There's a discussion on comp.lang.javascript on what people like or dislike about prototype. It's an interesting read with many valid points. Most of the criticism of prototype is that it

is a big monolithic do-everything solve-every-problem approach to scripting.

Whether or not this is a valid criticism, I'll leave for another time, but I was struck by how everyone keeps calling prototype a library throughout the thread. I got to thinking that we throw around the terms library, toolkit, and framework fairly interchangeably with regard to JavaScript. I think of prototype as a framework, more than a library. Now do we really need frameworks? There's room for debate there, too.

However, I'd like to see more real libraries being developed for JavaScript. Something like Google's AJAXSLT. (I really don't mean to always bring up Google, but I'm spending lots of time there now.) If AJAXSLT we're in JSAN you could test for native browser XSLT support, and if not available, load XJAXSLT.

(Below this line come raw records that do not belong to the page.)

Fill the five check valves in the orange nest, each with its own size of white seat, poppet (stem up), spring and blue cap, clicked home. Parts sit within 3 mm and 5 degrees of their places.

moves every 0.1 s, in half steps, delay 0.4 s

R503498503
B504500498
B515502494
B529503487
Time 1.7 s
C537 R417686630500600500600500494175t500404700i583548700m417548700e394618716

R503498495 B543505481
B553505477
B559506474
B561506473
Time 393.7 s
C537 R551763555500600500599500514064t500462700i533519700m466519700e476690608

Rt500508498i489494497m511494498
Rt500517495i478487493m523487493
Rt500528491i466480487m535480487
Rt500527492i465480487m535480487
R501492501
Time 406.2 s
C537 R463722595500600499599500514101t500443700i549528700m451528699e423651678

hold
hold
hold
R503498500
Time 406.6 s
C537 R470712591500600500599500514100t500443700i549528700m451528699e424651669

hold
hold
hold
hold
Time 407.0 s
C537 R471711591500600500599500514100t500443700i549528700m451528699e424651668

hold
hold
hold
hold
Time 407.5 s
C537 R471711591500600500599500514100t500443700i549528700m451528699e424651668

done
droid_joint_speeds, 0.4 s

That's one example, at least, where a JavaScript library could prove useful.

LinuxWorld Boston, April 3-6

March 18, 2006

I'll be giving my "Google-Driven Web Development" tutorial at LinuxWorld Boston on Monday, April 3, at 1:00 PM. If you're attending LW Boston drop in and say hi.

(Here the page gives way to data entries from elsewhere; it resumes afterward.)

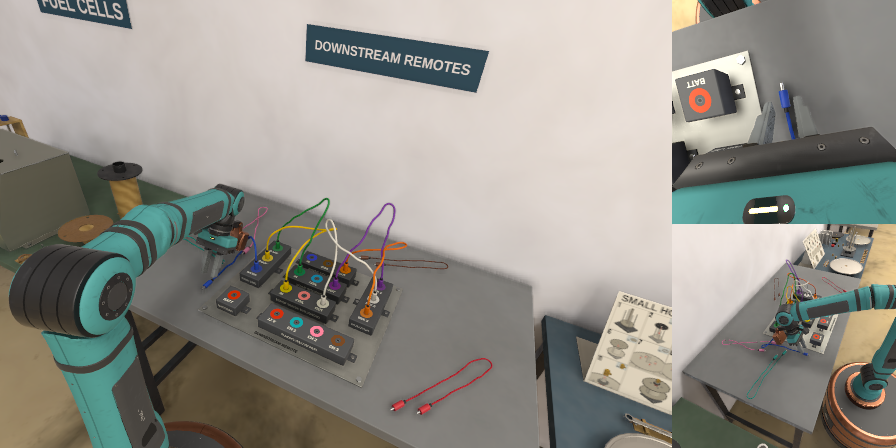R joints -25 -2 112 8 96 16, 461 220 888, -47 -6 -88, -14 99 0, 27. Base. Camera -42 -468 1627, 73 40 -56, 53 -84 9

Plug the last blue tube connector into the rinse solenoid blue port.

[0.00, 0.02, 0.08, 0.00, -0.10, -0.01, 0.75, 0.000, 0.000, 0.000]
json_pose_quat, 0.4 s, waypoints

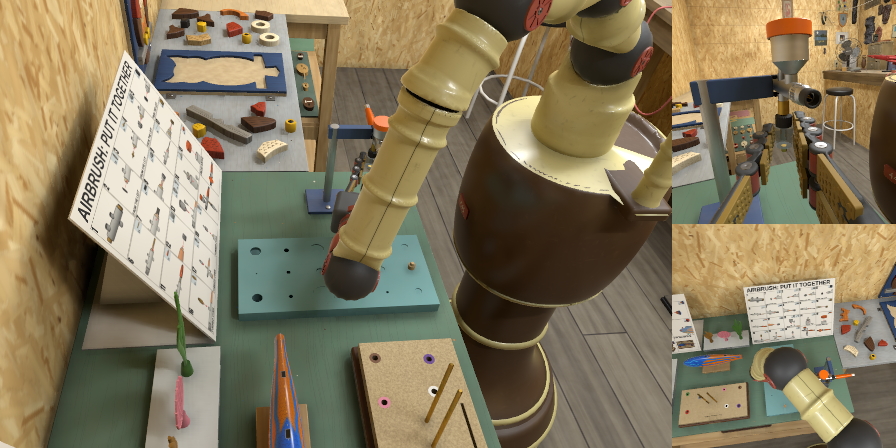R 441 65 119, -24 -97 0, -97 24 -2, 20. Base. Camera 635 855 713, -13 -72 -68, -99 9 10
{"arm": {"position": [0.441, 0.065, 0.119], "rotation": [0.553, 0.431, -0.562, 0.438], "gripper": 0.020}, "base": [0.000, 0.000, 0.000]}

Gmail and Ta-Da Desktop Shortcuts

March 14, 2006

I use a lot of web-based applications, Gmail and Ta-da Lists being two of the most used. I also use multiple Firefox profiles for heavily used web apps. I started doing this because my default Firefox profile is used for development, and I add a ton of Firefox extensions. Using multiple profiles allows me to run a light Firefox install on web apps, and I can customize extensions or browser settings just for the web app.

I recently setup some desktop shortcuts (icons and all) for these instances of Firefox.

Gmail and Ta-da Desktop Icons

First, I create shell scripts called gmail and tada.

#!/bin/bash

export MOZ_NO_REMOTE=1
/opt/firefox-1.5/firefox -P gmail https://gmail.google.com/ &

Firefox 1.5 requires the environment variable MOZ_NO_REMOTE when running multiple profiles. The "-P gmail" says to open with my gmail profile. You can create the initial profile by running "firefox -P" from the command line. Again, set MOZ_NO_REMOTE=1. I also set MOZ_NO_REMOTE and call my default profile explicitly from my desktop applications menu.

Once the scripts are in place and menu links are ready, all that's left to do is to link to the script from the desktop and add the icon. In KDE, this is just a matter of right-clicking on the desktop, selecting "Create New... Link to Application", and filling in the form.

Feel free to reuse the icons, if you use the same apps as me, and want to try something similar. Gmail icon. Ta-da icon.